The Eagles Won Big on Sunday and So Did White Privilege. Am I doing this right? pic.twitter.com/VACeDIWgZw
— Brian P. Hickey (@BrianPHickey) February 8, 2018
If you didn't see people of all colors, sizes, shapes and spirits celebrating in a unified fashion, you're being intentionally obtuse.
Dear City of Philadelphia, You did great planning a behemoth event with a deadline of a few days. I mean, sure, the papal visit and Made in America events established an outline from which you could work.
But I implore you: Next time it looks like a championship parade might be coming to town, you need to provide more Port-o-Potties. Y'know, because the mud that everybody got caked on their shoes might've been, I don't know, more than mud?
S/O to the fans who had enough class – while pissing in the middle of a baseball field – to shield their actions in a discrete way.
Jason Kelce's speech. We weren't close enough to revel in its glory. We walked back to a bar to watch the ceremony.
You should watch it again for the 5,000th time.
After having seen it unedited, I finally understood why 6ABC cut to a silent image of the Philadelphia skyline several times during its delivery.
Nanny-staters complaining about the profanity should just get back to watching their Lawrence Welk reruns. Philly's a profane town. You don't like us? We don't care.
This is a shirt that a mother behind us in the crowd bought her son.
The last time I was at St. Francis Xavier Church near Vince Fumo's house in Fairmount, it was November 2015. I was delivering a eulogy for my friend Bob Griffin, a huge Eagles fan who'd died a few days earlier.

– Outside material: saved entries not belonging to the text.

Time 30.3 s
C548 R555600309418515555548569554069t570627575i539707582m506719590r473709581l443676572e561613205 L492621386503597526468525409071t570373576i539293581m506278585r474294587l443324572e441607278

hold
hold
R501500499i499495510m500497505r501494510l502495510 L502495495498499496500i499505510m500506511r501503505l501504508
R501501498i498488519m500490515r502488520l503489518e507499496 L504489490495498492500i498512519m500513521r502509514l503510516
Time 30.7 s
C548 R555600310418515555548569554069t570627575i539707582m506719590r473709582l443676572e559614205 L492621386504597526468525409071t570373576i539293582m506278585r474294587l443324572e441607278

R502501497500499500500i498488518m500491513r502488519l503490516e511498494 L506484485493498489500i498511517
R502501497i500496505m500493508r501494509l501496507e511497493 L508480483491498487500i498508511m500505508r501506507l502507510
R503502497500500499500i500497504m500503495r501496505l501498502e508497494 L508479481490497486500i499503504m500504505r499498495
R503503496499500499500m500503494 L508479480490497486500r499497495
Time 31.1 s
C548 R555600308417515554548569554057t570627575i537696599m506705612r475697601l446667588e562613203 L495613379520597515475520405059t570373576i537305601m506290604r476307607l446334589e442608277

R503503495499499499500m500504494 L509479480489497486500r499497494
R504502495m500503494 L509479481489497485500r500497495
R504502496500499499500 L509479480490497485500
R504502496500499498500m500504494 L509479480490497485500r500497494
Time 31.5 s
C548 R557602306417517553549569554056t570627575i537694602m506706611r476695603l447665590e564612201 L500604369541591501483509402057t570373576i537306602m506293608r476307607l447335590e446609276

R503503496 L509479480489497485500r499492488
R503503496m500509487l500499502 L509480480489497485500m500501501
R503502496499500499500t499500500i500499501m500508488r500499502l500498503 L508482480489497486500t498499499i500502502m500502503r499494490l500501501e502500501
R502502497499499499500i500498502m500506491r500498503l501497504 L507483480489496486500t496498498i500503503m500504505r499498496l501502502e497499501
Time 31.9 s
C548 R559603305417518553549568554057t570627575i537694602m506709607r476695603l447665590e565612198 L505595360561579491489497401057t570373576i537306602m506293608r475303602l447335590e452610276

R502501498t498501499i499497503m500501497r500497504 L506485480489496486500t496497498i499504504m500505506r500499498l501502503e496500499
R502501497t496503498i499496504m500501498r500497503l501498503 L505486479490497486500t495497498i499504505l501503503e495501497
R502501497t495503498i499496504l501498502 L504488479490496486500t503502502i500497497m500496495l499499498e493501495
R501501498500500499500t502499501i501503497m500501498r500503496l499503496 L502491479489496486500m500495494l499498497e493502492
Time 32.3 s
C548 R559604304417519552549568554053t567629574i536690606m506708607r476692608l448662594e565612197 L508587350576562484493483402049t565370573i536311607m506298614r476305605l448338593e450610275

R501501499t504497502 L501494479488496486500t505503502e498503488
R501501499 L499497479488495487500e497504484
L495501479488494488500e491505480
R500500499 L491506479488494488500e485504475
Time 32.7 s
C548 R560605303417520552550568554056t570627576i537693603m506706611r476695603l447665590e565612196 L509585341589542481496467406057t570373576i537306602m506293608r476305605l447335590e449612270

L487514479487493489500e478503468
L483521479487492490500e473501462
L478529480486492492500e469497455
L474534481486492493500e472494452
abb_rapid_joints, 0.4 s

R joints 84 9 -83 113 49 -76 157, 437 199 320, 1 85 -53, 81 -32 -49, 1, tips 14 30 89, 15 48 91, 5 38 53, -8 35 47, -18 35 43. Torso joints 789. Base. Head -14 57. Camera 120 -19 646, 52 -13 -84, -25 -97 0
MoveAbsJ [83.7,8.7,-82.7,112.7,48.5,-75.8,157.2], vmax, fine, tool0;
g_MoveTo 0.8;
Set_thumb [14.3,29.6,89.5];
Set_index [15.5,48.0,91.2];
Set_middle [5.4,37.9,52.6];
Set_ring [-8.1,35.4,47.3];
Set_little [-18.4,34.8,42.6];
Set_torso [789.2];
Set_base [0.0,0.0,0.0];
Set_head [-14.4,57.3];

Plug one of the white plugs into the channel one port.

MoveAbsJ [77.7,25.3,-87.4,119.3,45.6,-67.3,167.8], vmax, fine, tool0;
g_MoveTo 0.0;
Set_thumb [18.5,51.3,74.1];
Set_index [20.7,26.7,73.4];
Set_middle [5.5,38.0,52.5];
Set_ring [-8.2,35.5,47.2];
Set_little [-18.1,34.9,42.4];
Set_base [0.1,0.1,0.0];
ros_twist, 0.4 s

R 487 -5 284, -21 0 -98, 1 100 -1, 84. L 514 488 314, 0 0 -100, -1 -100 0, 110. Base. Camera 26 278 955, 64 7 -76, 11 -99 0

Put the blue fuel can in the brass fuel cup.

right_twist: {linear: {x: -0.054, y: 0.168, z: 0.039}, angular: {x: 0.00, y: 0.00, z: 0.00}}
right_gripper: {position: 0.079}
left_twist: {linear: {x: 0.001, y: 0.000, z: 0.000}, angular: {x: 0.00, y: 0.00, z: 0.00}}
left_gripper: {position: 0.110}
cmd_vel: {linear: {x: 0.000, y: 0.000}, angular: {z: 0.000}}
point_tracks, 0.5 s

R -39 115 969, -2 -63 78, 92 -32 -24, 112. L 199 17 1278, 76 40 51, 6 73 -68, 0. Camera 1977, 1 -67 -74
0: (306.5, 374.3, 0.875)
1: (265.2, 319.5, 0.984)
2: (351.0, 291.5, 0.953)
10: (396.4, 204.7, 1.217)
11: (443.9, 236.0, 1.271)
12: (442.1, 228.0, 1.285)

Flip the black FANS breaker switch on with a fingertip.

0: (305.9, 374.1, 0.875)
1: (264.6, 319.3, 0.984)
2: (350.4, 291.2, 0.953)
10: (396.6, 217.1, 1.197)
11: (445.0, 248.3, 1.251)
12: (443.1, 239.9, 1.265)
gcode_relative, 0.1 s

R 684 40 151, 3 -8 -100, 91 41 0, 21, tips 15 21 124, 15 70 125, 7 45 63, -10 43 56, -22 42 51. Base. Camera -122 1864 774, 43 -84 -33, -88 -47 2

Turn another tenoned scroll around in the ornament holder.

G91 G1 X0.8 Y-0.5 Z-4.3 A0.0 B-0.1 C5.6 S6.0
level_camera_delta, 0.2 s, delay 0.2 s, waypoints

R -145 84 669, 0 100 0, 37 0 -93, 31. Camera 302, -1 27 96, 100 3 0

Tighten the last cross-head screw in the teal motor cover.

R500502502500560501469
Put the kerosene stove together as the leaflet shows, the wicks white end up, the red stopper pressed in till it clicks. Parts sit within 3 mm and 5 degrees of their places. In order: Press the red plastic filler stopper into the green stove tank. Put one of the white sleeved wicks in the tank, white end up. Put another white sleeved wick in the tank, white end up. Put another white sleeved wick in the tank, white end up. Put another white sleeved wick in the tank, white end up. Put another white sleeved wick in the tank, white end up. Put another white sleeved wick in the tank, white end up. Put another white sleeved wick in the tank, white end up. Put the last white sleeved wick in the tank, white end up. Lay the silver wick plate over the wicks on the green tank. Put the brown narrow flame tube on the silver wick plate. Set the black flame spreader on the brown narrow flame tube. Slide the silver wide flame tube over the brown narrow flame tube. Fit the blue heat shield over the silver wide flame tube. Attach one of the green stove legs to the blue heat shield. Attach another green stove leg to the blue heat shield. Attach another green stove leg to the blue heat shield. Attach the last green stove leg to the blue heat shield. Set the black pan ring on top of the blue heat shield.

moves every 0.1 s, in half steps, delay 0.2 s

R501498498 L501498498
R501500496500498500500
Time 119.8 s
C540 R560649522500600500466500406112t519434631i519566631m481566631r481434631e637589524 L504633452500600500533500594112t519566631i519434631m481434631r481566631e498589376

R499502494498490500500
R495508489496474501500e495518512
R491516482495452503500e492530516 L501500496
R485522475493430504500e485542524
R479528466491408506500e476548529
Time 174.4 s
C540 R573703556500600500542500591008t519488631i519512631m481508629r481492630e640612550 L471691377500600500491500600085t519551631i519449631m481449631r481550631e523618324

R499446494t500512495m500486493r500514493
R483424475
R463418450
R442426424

He was the type of guy who bought a voodoo doll to cure me of my Broncos fandom. (It didn't work then; having a child who's an Eagles fan gradually eroded that defect somewhat away.)
Then, on Thursday, as the ceremony was starting, I watched in tears as Eagles fans sang along to "Fly Eagles Fly" from the steps that pallbearers carried Griff's casket to the awaiting hearse.
We walked by Griff's house on our way to the parade; I loudly told him that they f***ing won it. He would have loved this Eagles team. I wish he could've be there on Thursday.
My seven-year-old son couldn't make out many of the players' faces from his perch atop my shoulders. It mattered little. "There's the trophy," he exclaimed as the sun reflected off it from afar. "So awesome."
And that's what it's all about.
They didn't cancel school in our suburban district. This is fair. We're the ones that moved to the burbs last summer.
But kids in one elementary school classroom who weren't able to make it to the parade can feel like the were thanks to a sign brought back from the Parkway to hang in their classroom forever – or at least until they defend the title next year.